Computer Vision Pipeline: Steps Explained with Suitable Diagrams
A Computer Vision pipeline is a systematic set of steps that a system follows to interpret and extract meaningful information from images or videos. These steps allow a machine to understand visual data, just like a human would.
1. Image Acquisition
The first step in the pipeline is to capture the image or video data using various types of sensors or cameras. The quality and type of input data heavily influence the subsequent processing stages.
- Examples of image sources:
- CCD/CMOS camera sensors
- Medical imaging systems (e.g., X-ray, MRI)
- Satellite/drone imagery
- Depth sensors (e.g., LiDAR, Kinect)
This step may also involve converting raw sensor data into a usable image format and correcting lens distortions or sensor noise.
2. Preprocessing and Image Formation
Before any analysis, images are preprocessed to enhance their quality or to remove unwanted noise. This step may include:
- Geometric corrections: Removing lens distortion, image warping.
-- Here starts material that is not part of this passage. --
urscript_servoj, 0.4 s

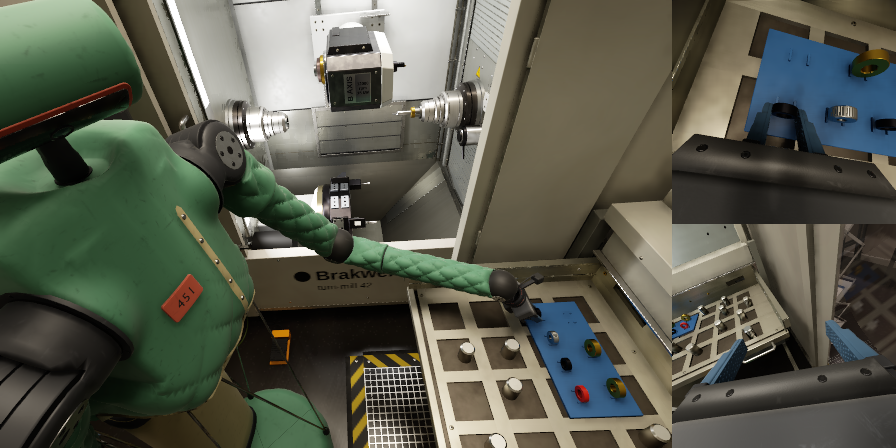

- Photometric corrections: Adjusting lighting, exposure.
- Filtering: Using Gaussian or median filters to remove noise.
- Color space conversion: RGB to grayscale or HSV as required.
Image formation covers how the 3D world projects into 2D images, considering:
- Geometry (camera models, perspective)
- Radiometry (light interaction with surfaces)
- Optics (lens behavior)

3. Feature Detection and Extraction
This step focuses on identifying key parts of the image that are informative and invariant to changes like scale or rotation. It includes:
- Edge detection (e.g., Canny)
- Corner/interest point detection (e.g., Harris, SIFT, SURF)
- Blob detection
- Line/curve detection
Features are often used for matching, tracking, or recognition tasks.
4. Feature Matching / Tracking
After detecting features, the next step is to match them across images (in case of stereo vision or motion) or track them in videos.
- Tracking: Lucas-Kanade optical flow, Kalman filter.
- Matching: Feature descriptors (e.g., SIFT, ORB) used to find correspondences.
Matching is critical for motion estimation, 3D reconstruction, and object recognition.
5. Model Fitting and Motion Estimation
This step involves computing camera motion or estimating transformations:
- Model fitting: RANSAC, Hough Transform used to fit geometric models (lines, planes).
- Motion estimation: Compute optical flow or estimate 3D structure (e.g., SLAM).
This allows understanding how the camera or objects in the scene have moved between frames.
6. Depth Estimation and 3D Reconstruction
Computer vision often attempts to recover the 3D structure of the scene using:
- Stereo vision: Estimate depth from disparity.
- Structure from motion (SfM): Estimate 3D from motion.
- Shape from X: (shading, texture, focus)
These steps convert 2D images into 3D models.
7. Object Recognition and Classification
The goal here is to identify and categorize objects in the scene:
- Object detection: Find and localize objects with bounding boxes.
- Semantic segmentation: Label each pixel with a class.
- Instance segmentation: Detect individual objects separately.
Modern methods use deep learning, especially convolutional neural networks (CNNs), to achieve high accuracy.
8. Scene Understanding and Reasoning
This is the final high-level step where the system tries to understand the overall context of the scene:
- Scene classification
- Object relationships
- Human activity recognition
- Event detection
This step may use contextual reasoning, temporal analysis, or language models for advanced tasks like image captioning or visual Q&A.
Summary Diagram

- It pictorially summarizes the chapter-wise breakdown of vision pipeline stages.
- Left side: Image-level (2D) tasks like processing, features, alignment.
- Right side: 3D tasks like structure from motion, depth, and rendering.
Conclusion
The Computer Vision pipeline transforms raw pixel data into a structured understanding of the visual world. Each stage contributes a critical part, whether it’s cleaning the data, extracting features, understanding motion, estimating 3D geometry, or recognizing objects. The pipeline may vary slightly depending on the specific task (e.g., face recognition vs. SLAM), but the core flow remains similar.